Desde que a pessoa tenha dinheiro para pagar, o aborto é permitido no Brasil. Se a mulher for pobre, porém, precisa provar que foi estuprada ou estar à beira da morte para ter acesso a ele. Como consequência, milhões de adolescentes e mães de família que engravidaram sem querer recorrem ao abortamento clandestino, anualmente.
A técnica desses abortamentos geralmente se baseia no princípio da infecção: a curiosa introduz uma sonda de plástico ou agulha de tricô através do orifício existente no colo do útero e fura a bolsa de líquido na qual se acha imerso o embrião. Pelo orifício, as bactérias da vagina invadem rapidamente o embrião desprotegido. A infecção faz o útero contrair e eliminar seu conteúdo.
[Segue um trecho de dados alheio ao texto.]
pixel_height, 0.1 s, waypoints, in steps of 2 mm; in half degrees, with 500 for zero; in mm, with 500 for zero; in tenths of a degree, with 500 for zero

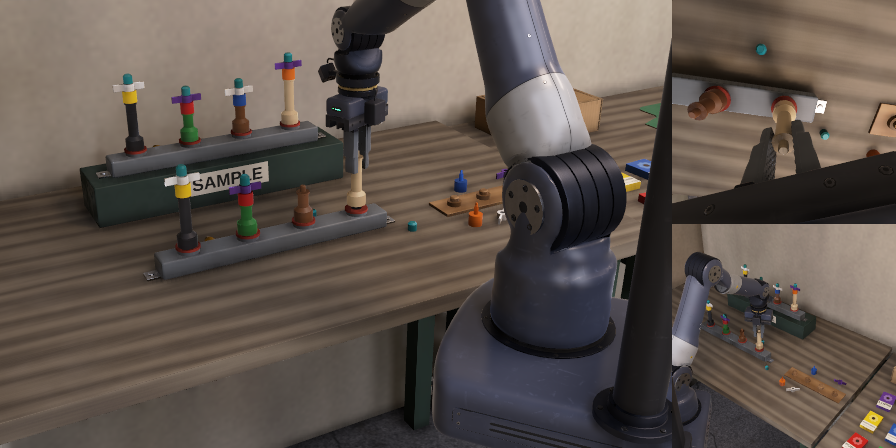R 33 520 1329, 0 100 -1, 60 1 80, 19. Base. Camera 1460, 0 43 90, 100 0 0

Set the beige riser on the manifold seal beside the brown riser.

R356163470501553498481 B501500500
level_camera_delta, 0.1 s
O procedimento é doloroso e sujeito a complicações sérias, porque nem sempre o útero consegue livrar-se de todos os tecidos embrionários. As membranas que revestem a bolsa líquida são especialmente difíceis de eliminar. Sua persistência na cavidade uterina serve de caldo de cultura para as bactérias que subiram pela vagina, provoca hemorragia, febre e toxemia.
A natureza clandestina do procedimento dificulta a procura por socorro médico, logo que a febre se instala. Nessa situação, a insegurança da paciente em relação à atitude da família, o medo das perguntas no hospital, dos comentários da vizinhança e a própria ignorância a respeito da gravidade do quadro colaboram para que o tratamento não seja instituído com a urgência que o caso requer.
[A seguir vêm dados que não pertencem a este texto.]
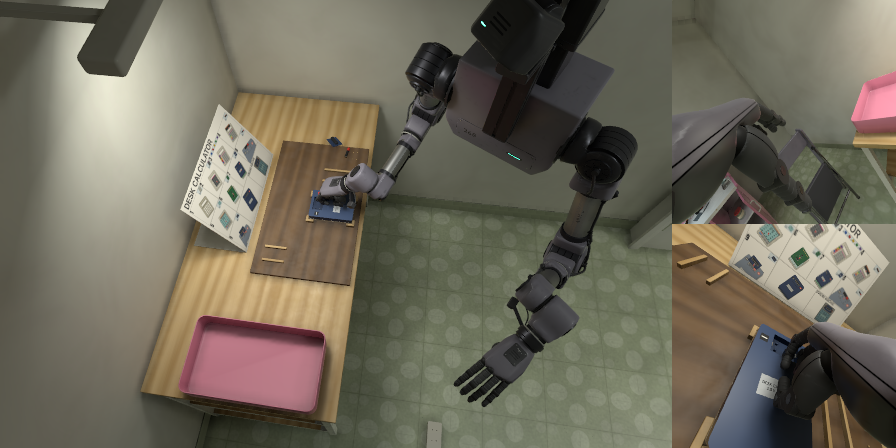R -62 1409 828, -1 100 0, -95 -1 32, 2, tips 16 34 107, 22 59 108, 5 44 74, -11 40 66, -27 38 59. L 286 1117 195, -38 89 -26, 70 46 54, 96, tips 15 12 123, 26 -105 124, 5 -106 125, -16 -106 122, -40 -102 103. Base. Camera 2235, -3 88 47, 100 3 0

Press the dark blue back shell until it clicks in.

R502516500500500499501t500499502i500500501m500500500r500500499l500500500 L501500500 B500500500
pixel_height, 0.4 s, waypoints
A septicemia resultante da presença de restos infectados na cavidade uterina é causa de morte frequente entre as mulheres brasileiras em idade fértil. Para ter ideia, embora os números sejam difíceis de estimar, se contarmos apenas os casos de adolescentes atendidas pelo SUS para tratamento das complicações de abortamentos no período de 1993 a 1998, o número ultrapassou 50 mil. Entre elas, 3.000 meninas de dez a quatorze anos.
Embora cada um de nós tenha posição pessoal a respeito do aborto, é possível caracterizar três linhas mestras do pensamento coletivo em relação ao tema.
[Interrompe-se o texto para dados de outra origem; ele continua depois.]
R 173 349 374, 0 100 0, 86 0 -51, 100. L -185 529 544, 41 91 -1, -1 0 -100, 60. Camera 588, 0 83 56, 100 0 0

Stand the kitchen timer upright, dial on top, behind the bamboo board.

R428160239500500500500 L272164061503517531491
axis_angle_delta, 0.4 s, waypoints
Há os que são contra a interrupção da gravidez em qualquer fase, porque imaginam que a alma se instale no momento em que o espermatozoide penetrou no óvulo. Segundo eles, a partir desse estágio microscópico, o produto conceptual deve ser sagrado. Interromper seu desenvolvimento aos dez dias da concepção constituiria crime tão grave quanto tirar a vida de alguém aos 30 anos depois do nascimento. Para os que pensam assim, a mulher grávida é responsável pelo estado em que se encontra e deve arcar com as consequências de trazer o filho ao mundo, não importa em que circunstâncias.
No segundo grupo, predomina o raciocínio biológico segundo o qual o feto, até a 12ª semana de gestação, é portador de um sistema nervoso tão primitivo que não existe possibilidade de apresentar o mínimo resquício de atividade mental ou consciência. Para eles, abortamentos praticados até os três meses de gravidez deveriam ser autorizados, pela mesma razão que as leis permitem a retirada do coração de um doador acidentado cujo cérebro se tornou incapaz de recuperar a consciência.
Finalmente, o terceiro grupo atribui à fragilidade da condição humana e à habilidade da natureza em esconder das mulheres o momento da ovulação, a necessidade de adotar uma atitude pragmática: se os abortamentos acontecerão de qualquer maneira, proibidos ou não, melhor que sejam realizados por médicos, bem no início da gravidez.
Conciliar posições díspares como essas é tarefa impossível. A simples menção do assunto provoca reações tão emocionais quanto imobilizantes. Então, alheios à tragédia das mulheres que morrem no campo e nas periferias das cidades brasileiras, optamos por deixar tudo como está. E não se fala mais no assunto.
A questão do aborto está mal posta. Não é verdade que alguns sejam a favor e outros contrários a ele. Todos são contra esse tipo de solução, principalmente os milhões de mulheres que se submetem a ela anualmente por não enxergarem alternativa. É lógico que o ideal seria instruí-las para jamais engravidarem sem desejá-lo, mas a natureza humana é mais complexa: até médicas ginecologistas ficam grávidas sem querer.
Não há princípios morais ou filosóficos que justifiquem o sofrimento e morte de tantas meninas e mães de famílias de baixa renda no Brasil. É fácil proibir o abortamento, enquanto esperamos o consenso de todos os brasileiros a respeito do instante em que a alma se instala num agrupamento de células embrionárias, quando quem está morrendo são as filhas dos outros. Os legisladores precisam abandonar a imobilidade e encarar o aborto como um problema grave de saúde pública, que exige solução urgente.